L’engouement des partisans du NON, lors du référendum, allant dans certains cas jusqu’à l’hystérie, avait quelque chose de pathétique et d’enfantin. Ils croyaient naïvement, et beaucoup le croient encore, que le NON avait un poids politique pouvant stopper la libéralisation européenne.

Cette nouvelle et dérisoire mobilisation, pour un nouveau référendum, fait le jeu des organisations politiques de gauche, d’extrême gauche et altermondialiste qui depuis quelques mois n’ont plus trop de « grain à moudre » du fait de leur échec électoral qui les laisse sans perspectives d’action et surtout sans stratégie politique. Enfin un évènement qui va pouvoir mobiliser les appareils et permettre aux « leaders » de tenir le devant de la scène par des bravades aussi ridicules qu’inutiles !

Aujourd’hui nous sommes le « bec dans l’eau »… Nous avons agi comme si nous croyions que la volonté populaire était sacrée. Mais elle ne l’est pas, elle ne l’a jamais été, ou plutôt, elle l’a été tant que le système pouvait s’en contenter… dans le cas contraire il a toujours cassé cette volonté … des exemples au 20e siècle ? On n’a que l’embarras du choix ! Aujourd’hui le système sait que politiquement il peut faire ce que bon lui semble car nous n’avons aucune stratégie à lui opposer sinon des discours, nos rêves et nos gémissements.

Les trépignements politico-médiatico-organisationnels n’y changeront rien.
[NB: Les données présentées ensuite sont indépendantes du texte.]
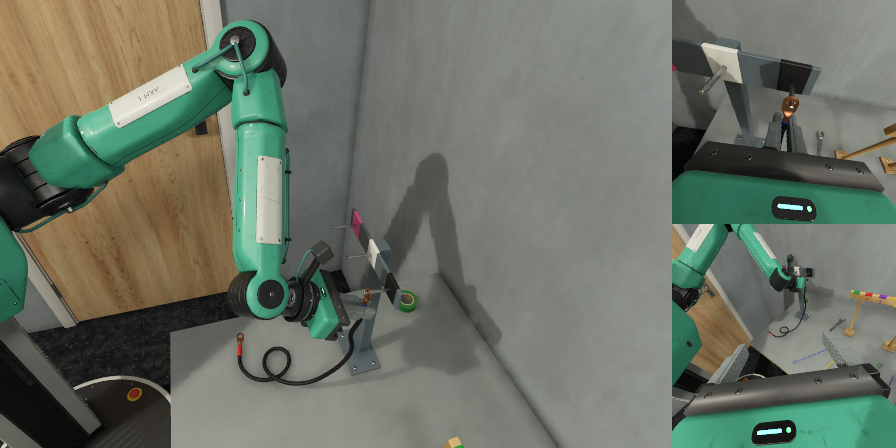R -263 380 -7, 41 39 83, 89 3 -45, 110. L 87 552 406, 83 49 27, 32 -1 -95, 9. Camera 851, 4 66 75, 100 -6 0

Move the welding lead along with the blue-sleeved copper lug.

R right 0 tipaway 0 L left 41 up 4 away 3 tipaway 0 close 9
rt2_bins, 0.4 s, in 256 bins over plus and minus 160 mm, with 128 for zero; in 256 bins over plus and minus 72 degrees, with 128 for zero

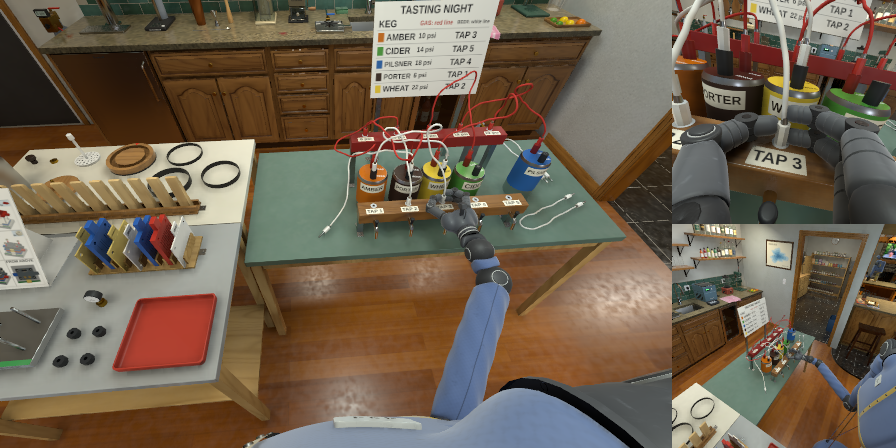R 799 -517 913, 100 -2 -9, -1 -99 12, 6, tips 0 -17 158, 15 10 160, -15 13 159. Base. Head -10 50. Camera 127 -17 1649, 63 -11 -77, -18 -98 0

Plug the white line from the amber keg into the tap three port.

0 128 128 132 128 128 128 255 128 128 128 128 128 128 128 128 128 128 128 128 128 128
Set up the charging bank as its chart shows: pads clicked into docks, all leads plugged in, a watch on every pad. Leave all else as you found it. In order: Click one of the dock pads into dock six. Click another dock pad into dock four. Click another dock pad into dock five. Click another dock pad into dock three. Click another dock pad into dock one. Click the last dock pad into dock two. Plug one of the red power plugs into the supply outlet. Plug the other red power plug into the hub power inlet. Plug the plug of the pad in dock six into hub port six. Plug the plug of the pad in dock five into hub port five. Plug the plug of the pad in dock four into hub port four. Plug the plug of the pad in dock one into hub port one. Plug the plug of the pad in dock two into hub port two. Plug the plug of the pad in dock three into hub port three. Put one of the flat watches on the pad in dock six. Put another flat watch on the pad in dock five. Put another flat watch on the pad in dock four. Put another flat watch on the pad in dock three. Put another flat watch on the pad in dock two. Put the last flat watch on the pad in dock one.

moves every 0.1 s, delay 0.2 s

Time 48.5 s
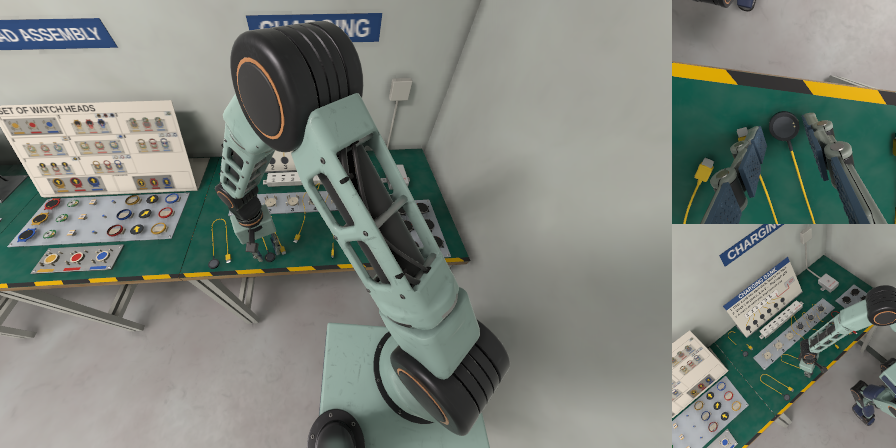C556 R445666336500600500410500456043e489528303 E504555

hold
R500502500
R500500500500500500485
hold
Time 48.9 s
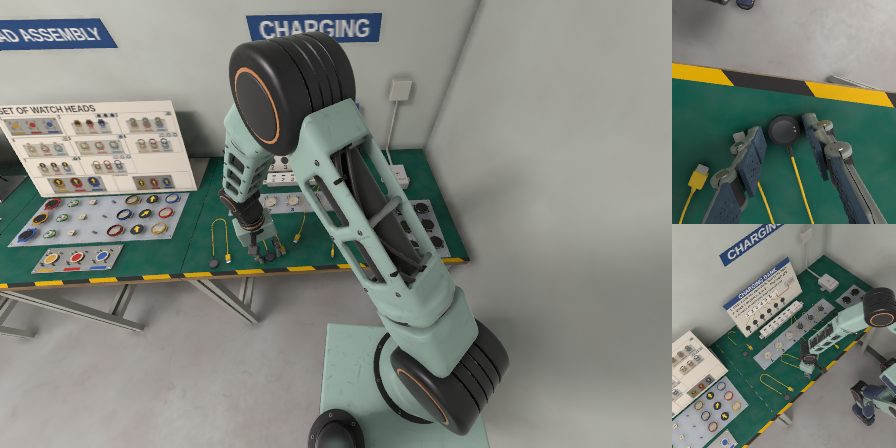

Pas plus que les appels pathétiques à l’union : quelle union ? avec qui ? pour faire concrètement quoi ?

Pendant que se querellent, sur des questions de préséances et de notoriété, les organisations politiques du « changement » (sic), le système forge, sans opposition, les conditions de la mise au pas généralisé des relations sociales à ses intérêts fondamentaux.

Finalement, ce qui se passe aujourd’hui avec la remise en question du « NON au TCE » n’est qu’un maillon de la chaîne de la reprise en main par le système Il ne se cache même plus et n’a plus à sauver la face… Notre impuissance lui ouvre une possibilité inespérée et illimitée pour remettre en toute« légalité démocratique », les acquis que nos prédécesseurs lui avaient imposés.